Multi-Media Bytes

We live in the age of technology and all around us we see students sinking into the virtual world more and more frequently. We are now at the point that technology is viewed not only as a good thing for society, but as a necessity—a requirement for both life and learning. To evidence this, I simply need to point at the current discussions in America regarding education and the references from all political stripes to having more computers in the classroom. Politicians in Canada do the same thing. Advocates of this position make the point that putting students in front of computer screens (and really most of the screens we have now can be used as computers) is as good as or better than the old ways of teaching. The question still remains: do computers in the classroom and an increasing teacher/student reliance on this technology actually make students better learners than they were before? Do they know more? Can they do more?

As a classroom teacher, I have sat in on a number of professional development sessions that all start from the default position that computer use as an educational tool is better than anything else, and since it is “where the students live,” it is where we should go to meet them as educators. Does it work? I am going to stand on a limb and suggest that perhaps keeping the wired world outside the classroom, or at the very least on a tight leash in the classroom, would be more valuable to our students than rushing to meet them where they live.

There are no definitive studies out there suggesting that computers in the classroom are helping our students learn better to any real degree, and there are some anecdotal references I could make to suggest that the opposite is true.

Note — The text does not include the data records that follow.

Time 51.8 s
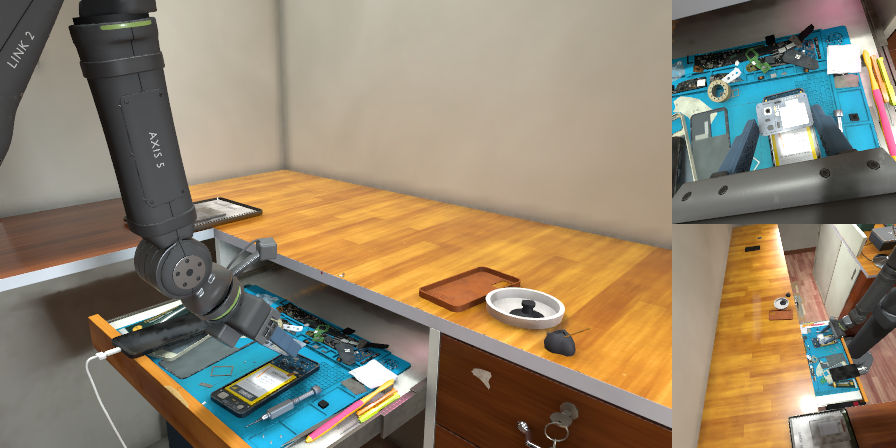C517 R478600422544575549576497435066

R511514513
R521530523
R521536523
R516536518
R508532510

As an example, Ontario has had a mandatory literacy test for all grade ten students for close to ten years. Over that time, access to computers in classrooms has increased, teachers’ comfort with using technology in the classroom has improved, and the saturation of students’ lives in technology has increased many times over, but most of my colleagues agree that even though the level of difficulty of the test has not increased, the results have not moved all that much.

Even the kids get it. On February 24, 2011, Parent Central posted the results of a survey done among high school students stating that 72% don’t want cell phones to be a part of their learning experience. I know, it’s not directly about computers in the classroom, but it certainly ties into the push to get more technology in the classroom.

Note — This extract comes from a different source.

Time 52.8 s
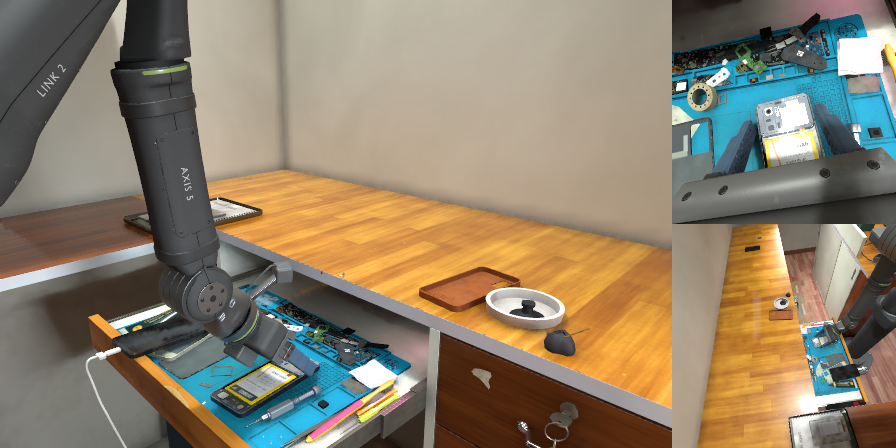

So let’s look at something a little more specific and see if technology really does improve student performance. The World Bank published a study in 2011 that discussed the introduction of computers into the classrooms of Columbia. The government spent twenty months training teachers, and then installed 73,000 computers into 6,300 schools. There was no statistically significant improvement in test scores for either math or language. The report concedes that the results might have had to do with teacher implementation or other issues, but it does suggest that having kids sitting in front of computers is not making them better learners.

Sticking to the information we have at hand, let’s talk about the basics that we know set kids up to be more successful. I think most of us would agree that reading outside of class is an indicator of student success both in school and in life. Many studies indicate that kids who read for pleasure tend to be more academically successful. What has technology done to students’ reading? According to the American Freshman Survey, the number of students who spent no time in their last year of high school reading for pleasure went from 19.6% in 1994 to 24.8% in 2005.

In 2006 two University of Chicago economists looked at the effect on student test scores in California between the years 1997 and 2001. During that timeframe, the level of connectedness in this particular school system went from 55% to 85%. Current conventional wisdom would say test scores and other measures should have increased as well, but in fact, there was a decrease in scores!

During the presidential race in 2008 there was a lot of talk about how much access there was to broadband technology in schools. I can remember then-candidate Obama mentioning that South Korea was number one in national broadband penetration. The reason that South Korea has so much broadband access is that the entire country has a huge Internet gaming addiction. Why is a nation of Internet gamers the model we are trying to emulate in our schools?

Psychologists tell us that it takes the human brain up to 20 times the interval of an interruption to get our train of thought back on to an initial task. Think about how much learning students will lose if we open up broadband in every school and allow them easier access to distraction.

I am not saying the machine is evil, but I am saying that connectedness for its own sake should not be looked at as the future of education.


Adam Mercer
Adam Mercer has been teaching History and Geography in Durham Region, ON for over ten years. He is the current Canadian and World Studies Department Head at R. S. McLaughlin C.V. I. in Oshawa. Adam is a questioner of “conventional wisdom” wherever it may be found.


This article is from Canadian Teacher Magazine’s May/June 2012 issue.